The retail industry globally faces significant challenges as a result of the combination of the Coronavirus (COVID-19) pandemic, low oil prices and existing economic problems. This report lays out Euromonitor’s phases of retail evolution due to COVID-19 and offers snapshots of how retail will be affected in each region. It will also consider the major trends emerging from these shifts, including the growth of e-commerce and role of digital intermediaries.
The COVID-19 pandemic will negatively impact the retail industry globally in 2020 and 2021. The pandemic required the temporary closure of many stores, weakened consumer demand and increased the costs for many retailers.
Beyond the direct effects of the pandemic itself, retailers in many emerging markets are contending with the negative effects of low oil prices on consumer spending.

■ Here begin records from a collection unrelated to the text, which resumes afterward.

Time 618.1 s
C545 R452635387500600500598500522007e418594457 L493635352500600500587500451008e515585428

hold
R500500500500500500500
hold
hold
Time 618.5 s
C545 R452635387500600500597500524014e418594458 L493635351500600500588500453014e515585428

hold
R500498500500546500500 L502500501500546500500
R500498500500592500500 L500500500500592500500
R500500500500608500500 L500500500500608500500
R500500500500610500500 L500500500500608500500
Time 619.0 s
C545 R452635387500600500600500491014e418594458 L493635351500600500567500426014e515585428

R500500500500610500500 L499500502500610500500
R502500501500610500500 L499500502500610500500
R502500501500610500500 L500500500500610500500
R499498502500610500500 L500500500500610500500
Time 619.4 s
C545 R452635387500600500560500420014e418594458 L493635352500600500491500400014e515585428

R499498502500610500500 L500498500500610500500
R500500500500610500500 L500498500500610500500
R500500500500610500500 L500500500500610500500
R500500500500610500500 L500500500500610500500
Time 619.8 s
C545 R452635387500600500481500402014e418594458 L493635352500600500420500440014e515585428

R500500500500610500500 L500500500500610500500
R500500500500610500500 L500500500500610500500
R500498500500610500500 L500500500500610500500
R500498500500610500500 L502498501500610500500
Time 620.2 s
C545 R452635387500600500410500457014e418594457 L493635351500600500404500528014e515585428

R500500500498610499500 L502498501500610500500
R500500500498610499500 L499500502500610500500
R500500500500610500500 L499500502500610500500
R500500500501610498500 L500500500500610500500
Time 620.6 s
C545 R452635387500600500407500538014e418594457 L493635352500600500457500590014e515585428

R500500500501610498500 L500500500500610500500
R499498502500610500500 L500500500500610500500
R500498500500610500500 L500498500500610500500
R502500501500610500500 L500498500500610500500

Low oil prices are due to several factors, but travel limitations imposed by governments are one drag on the demand for oil.
Consumers have increasingly turned to e-commerce during the pandemic, with the greatest gains in e-commerce penetration rates coming from markets that already had relatively high levels of e-commerce sales. South Korea and China in particular will record strong increases. E-commerce intermediaries, including marketplaces, delivery platforms, and social media and messaging services, play a particularly important role in e-commerce’s 2020 growth.
The trajectory of the pandemic will largely determine each market’s retail recovery, with markets with the lowest levels of cases generally showing the most rapid recoveries. Recovery is also likely to be uneven, with certain channels recovering much more rapidly than others. In general, specialist retailers and department stores face the longest recoveries.